Farmers presently have the opportunity to save seed from RR1 varieties from year-to-year for planting purposes with the potential to reduce seed costs and improve net income compared to the purchase of commercial seed of RR2Y varieties. This raises the question if this historical farmer practice of saving seed should be seriously reconsidered today (Mascarenhas and Busch, 2006). The issue has multiple dimensions that have to be considered including the quality and cost of saved (bin-run) seed versus commercial seed, the yield potential of RR1 and RR2Y varieties, and the meeting of legal restrictions. Given present farmer soybean seeding rates and the broad plateau for soybean plant populations producing similar yields, it is not likely that reduction in plant population due to farmer-saved-seed would account for lower soybean yield.
Materials and Methods
Research was conducted in 2012, 2013 and 2014 at the University of Nebraska Agricultural Research Development Center near Mead, NE. Unreplicated bulk plots of 29.5 feet by 220 feet were grown to produce RR1 seed to save in 2012, 2013, and 2014 for production in small-plot studies in the succeeding year. An experiment with a randomized complete block design and four replications was conducted in 14.8 feet by 49.2 feet plots with seed from three RR1 varieties and three RR2Y varieties with different maturity classifications ranging from 2.7 to 3.2. Commercial RR1 seed was used in 2012, while saved seed from unreplicated plots was used in 2013 and 2014.

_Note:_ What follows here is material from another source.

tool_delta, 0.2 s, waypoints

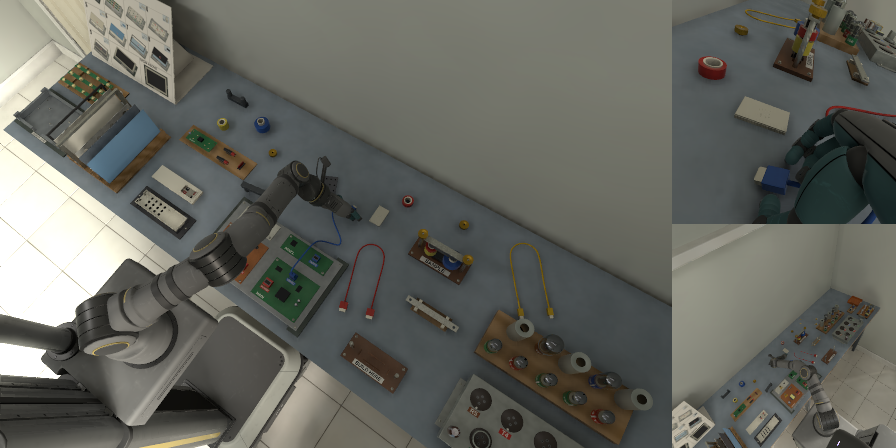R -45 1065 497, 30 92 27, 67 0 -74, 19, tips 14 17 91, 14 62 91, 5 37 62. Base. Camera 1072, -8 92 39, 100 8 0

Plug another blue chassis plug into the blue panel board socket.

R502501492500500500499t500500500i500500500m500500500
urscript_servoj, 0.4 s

Production costs were calculated for both RR1 and RR2Y production systems for each year of the three-year experiment. Seed costs were determined by contacting local agribusinesses selling soybean seed. Seed costs of RR2Y seed were estimated to be $49.50 per unit of 140,000 seeds in 2012, 2013, and 2014. Saved RR1 seed cost in 2013 and 2014 included the grain price at harvest plus the costs of conditioning seed for planting. Herbicide, fuel, labor, and machinery costs were determined using University of Nebraska-Lincoln crop budgets (Klein et al., 2014; Klein et al., 2013, Klein et al., 2012). Nebraska Crop Budgets identify prices specific to the crop year by surveying the industry. Machinery operation costs included labor, fuel, repairs, opportunity and depreciation costs. Land rental cost used was an average cash rent value for Eastern Nebraska (Jansen and Wilson, 2014; Johnson et al., 2013; Johnson and Van Newkirk, 2012).
Additional costs were incurred to save RR1 seed from fall harvest to spring planting. Seven specific cost categories were identified to save RR1 seed: seed storage equipment, interest, cleaning, quality testing, labor, cleanout, and transportation. Storage costs were associated with the use of a gravity wagon to store seed from fall to spring.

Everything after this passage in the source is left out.